Back in the Saddle

It has been a while since I blogged, almost three months.  So what have I been up to – well actually quite a bit.  I have left the WinFS client API team and moved back to my old group (formally the WebData team) now called Dataworks.  To make a long story short, they needed some last minute work done for Yukon that was along the same lines of some of the Xml to relational stuff I did with the SqlXml team.   Basically developing an DataReader (“XmlDataReader) for Xml sources.  (More on that topic at a later date).


It is a tight schedule with some interesting challenges – but it is invigorating again to be designing/ developing something near-term and with a solid vision.  Feels a lot like those ObjectSpaces’ days last fall/ winter.  Keeping busy with good challenges keeps me out of trouble.


Long term I will be working on XmlDataReader and the DataSet going for the Orcas release of Whidbey. 


This job change is probably going to slightly affect the topics of my Blog, but I still hope to discuss O/R mapping topics.  Despite not working actively on O/R stuff the last few months, I have spent some time looking at what our competitors are doing – and generally what is going on in this space.  That has given me a few ideas of how the current stack could be used to implement some of the O/R functionality that ObjectSpaces had.  I hope to post some blogs about this near term and maybe get a MSDN article written this winter some time.  I also have been doing quite a bit of reading about the “light weight container” movement in the Java world and have some questions about that approach wrt O/R Mappping solutions and application development in general.  This approach is quite different in a lot of ways to how we do things with the .net frameworks – so I have some open questions that have been puzzling me on this topic.

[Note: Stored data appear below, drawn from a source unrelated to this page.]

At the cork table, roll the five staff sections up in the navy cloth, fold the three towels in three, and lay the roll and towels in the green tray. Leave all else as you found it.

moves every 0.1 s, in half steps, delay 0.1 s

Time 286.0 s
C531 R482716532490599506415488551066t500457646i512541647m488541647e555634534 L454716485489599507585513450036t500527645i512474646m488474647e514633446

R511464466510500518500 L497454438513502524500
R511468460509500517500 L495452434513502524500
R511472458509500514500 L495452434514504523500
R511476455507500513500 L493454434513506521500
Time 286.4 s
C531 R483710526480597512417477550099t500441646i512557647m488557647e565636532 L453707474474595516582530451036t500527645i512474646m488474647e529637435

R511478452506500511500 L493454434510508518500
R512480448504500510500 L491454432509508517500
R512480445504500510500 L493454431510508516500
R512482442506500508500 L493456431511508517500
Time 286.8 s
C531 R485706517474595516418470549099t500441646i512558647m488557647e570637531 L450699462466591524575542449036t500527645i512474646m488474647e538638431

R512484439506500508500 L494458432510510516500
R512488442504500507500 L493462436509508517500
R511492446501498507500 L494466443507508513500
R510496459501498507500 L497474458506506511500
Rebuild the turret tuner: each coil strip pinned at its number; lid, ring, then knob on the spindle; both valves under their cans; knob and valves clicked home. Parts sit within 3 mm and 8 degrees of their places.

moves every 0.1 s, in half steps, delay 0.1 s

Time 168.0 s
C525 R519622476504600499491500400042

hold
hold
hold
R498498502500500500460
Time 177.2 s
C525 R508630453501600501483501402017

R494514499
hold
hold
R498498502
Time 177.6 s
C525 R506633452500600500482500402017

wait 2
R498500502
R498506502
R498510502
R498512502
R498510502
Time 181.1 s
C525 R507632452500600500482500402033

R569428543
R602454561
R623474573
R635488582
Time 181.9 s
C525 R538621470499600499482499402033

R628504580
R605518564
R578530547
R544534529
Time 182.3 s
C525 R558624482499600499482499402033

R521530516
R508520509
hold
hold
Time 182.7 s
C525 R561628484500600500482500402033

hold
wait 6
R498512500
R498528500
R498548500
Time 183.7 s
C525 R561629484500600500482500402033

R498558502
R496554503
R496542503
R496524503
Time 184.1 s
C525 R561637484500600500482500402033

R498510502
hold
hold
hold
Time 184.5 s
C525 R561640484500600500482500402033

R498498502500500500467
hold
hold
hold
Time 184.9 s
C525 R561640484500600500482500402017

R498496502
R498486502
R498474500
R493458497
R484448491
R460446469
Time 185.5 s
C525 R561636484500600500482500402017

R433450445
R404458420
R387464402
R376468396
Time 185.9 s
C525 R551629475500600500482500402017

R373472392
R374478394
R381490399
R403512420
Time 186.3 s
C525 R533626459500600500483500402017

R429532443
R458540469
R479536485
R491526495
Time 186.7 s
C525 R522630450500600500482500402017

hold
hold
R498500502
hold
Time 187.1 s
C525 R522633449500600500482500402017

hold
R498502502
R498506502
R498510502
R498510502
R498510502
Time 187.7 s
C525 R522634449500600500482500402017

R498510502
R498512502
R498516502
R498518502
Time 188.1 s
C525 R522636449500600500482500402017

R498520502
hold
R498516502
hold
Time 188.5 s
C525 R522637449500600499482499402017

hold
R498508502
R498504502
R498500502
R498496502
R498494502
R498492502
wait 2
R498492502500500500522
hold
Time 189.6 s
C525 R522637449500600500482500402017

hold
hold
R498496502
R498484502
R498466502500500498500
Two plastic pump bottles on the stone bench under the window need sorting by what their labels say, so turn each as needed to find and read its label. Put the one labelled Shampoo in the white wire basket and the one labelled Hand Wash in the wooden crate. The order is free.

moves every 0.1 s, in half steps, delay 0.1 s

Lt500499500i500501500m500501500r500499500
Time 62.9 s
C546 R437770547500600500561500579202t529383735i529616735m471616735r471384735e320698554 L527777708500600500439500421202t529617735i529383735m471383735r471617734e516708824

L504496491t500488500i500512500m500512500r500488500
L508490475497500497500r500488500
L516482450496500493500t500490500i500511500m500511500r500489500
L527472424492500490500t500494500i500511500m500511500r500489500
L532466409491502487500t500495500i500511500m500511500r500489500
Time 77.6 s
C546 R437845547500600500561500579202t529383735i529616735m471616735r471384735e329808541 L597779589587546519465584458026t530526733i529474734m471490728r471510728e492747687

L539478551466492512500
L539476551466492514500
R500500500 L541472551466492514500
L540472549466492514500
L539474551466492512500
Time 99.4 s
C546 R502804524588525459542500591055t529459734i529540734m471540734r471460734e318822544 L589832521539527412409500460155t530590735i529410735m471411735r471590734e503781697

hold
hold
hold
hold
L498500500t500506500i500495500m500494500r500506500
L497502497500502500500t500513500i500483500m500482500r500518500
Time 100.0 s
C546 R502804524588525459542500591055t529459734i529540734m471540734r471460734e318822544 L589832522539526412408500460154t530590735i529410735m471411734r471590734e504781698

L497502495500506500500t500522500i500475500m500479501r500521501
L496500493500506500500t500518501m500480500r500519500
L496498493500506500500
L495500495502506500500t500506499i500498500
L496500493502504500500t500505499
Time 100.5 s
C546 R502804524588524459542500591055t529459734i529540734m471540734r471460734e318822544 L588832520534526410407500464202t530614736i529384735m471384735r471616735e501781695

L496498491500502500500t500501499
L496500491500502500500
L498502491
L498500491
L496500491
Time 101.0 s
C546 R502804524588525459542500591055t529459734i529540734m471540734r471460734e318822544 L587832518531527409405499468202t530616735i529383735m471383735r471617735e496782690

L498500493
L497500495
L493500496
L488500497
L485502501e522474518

I also hope to discuss some of the DataSet improvements for Whidbey.  Up till a few weeks ago, I was not aware of the significant improvements that they have made for Whidbey – particularly in regards to performance.   I will leave specifics until later,


Same non-technical minutia will remain… plus I am quite steamed that Owen Wilson wasn’t invited back for “Meet the Fockers”. 


Oh… and since I have been working closely with XSD lately – I have decided to revive my 10 “favorite” XSD gripes list, but with a holiday theme.

Comments (6)

  1. Hi Andrew,

    I’m looking forward to your upcoming posts!

    Should we read anything into that you have left the WinFS client API team?

    Best Regards,



  2. William Luu says:

    ok, just reading your blog post and it mentions "Orcas release of Whidbey".

    That’s gotten me confused.

    I had always thought Orcas was the name for the version of VS.NET after Whidbey which supports development support for Longhorn’s WinFX?

    Sounds a bit like what VS.NET 2003 was for 2002 (an upgrade). (ie: VS.NET Orcas is an upgrade to VS.NET 2005/Whidbey?). I know i’m most likely wrong, just guessing a bit 🙂

  3. Hey Andrew,

    I’ve been looking into lightweight containers for .net too. I’d like to hear your thoughts on System.ComponentModel vs. something like Spring.NET. especially where it relates to dependency injection. I can’t help think about the alpha 2001 Objectspaces where abstract classes were used and objectspaces was a factory for the concrete implementation. The ultimate question remains: What is the best way to inject perisistence into the domain? What about AOP?

  4. John says:

    Gee let’s hope Microsoft catches up and releases a O/R framework soon. Apple’s been doing it for about 5 or 6 years now.